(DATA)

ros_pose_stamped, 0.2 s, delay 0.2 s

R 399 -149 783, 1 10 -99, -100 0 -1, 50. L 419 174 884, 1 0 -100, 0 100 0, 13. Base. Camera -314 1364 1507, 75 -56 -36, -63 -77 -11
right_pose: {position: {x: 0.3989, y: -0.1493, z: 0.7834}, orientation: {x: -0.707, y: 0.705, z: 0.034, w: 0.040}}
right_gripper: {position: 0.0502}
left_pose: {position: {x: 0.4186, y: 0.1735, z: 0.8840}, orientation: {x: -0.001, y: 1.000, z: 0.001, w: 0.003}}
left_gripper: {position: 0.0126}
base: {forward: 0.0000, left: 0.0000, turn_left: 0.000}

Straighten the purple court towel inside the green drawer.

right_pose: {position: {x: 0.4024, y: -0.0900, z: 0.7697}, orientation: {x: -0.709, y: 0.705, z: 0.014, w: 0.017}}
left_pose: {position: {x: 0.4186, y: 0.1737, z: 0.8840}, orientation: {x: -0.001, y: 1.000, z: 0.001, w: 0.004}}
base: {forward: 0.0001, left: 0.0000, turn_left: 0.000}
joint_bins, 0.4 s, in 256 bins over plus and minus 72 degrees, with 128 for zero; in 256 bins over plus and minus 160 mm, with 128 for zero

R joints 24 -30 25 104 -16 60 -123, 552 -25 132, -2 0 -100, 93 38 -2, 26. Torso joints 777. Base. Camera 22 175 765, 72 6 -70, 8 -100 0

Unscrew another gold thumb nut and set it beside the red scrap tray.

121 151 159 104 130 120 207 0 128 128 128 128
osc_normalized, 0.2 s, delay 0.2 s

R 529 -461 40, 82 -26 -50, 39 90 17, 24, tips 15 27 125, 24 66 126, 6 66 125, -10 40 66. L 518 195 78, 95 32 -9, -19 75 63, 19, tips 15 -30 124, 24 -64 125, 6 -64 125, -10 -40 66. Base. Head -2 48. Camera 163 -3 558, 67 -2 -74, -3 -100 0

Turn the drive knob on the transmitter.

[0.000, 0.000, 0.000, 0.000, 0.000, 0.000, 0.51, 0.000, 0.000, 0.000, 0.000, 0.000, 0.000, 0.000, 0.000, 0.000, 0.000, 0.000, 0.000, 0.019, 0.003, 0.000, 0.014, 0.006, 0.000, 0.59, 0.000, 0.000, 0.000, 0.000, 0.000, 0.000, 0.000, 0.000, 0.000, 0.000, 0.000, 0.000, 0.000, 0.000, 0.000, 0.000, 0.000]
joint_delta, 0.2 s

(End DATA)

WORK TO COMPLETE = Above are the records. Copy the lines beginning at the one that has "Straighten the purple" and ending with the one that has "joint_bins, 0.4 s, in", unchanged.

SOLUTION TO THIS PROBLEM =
Straighten the purple court towel inside the green drawer.

right_pose: {position: {x: 0.4024, y: -0.0900, z: 0.7697}, orientation: {x: -0.709, y: 0.705, z: 0.014, w: 0.017}}
left_pose: {position: {x: 0.4186, y: 0.1737, z: 0.8840}, orientation: {x: -0.001, y: 1.000, z: 0.001, w: 0.004}}
base: {forward: 0.0001, left: 0.0000, turn_left: 0.000}
joint_bins, 0.4 s, in 256 bins over plus and minus 72 degrees, with 128 for zero; in 256 bins over plus and minus 160 mm, with 128 for zero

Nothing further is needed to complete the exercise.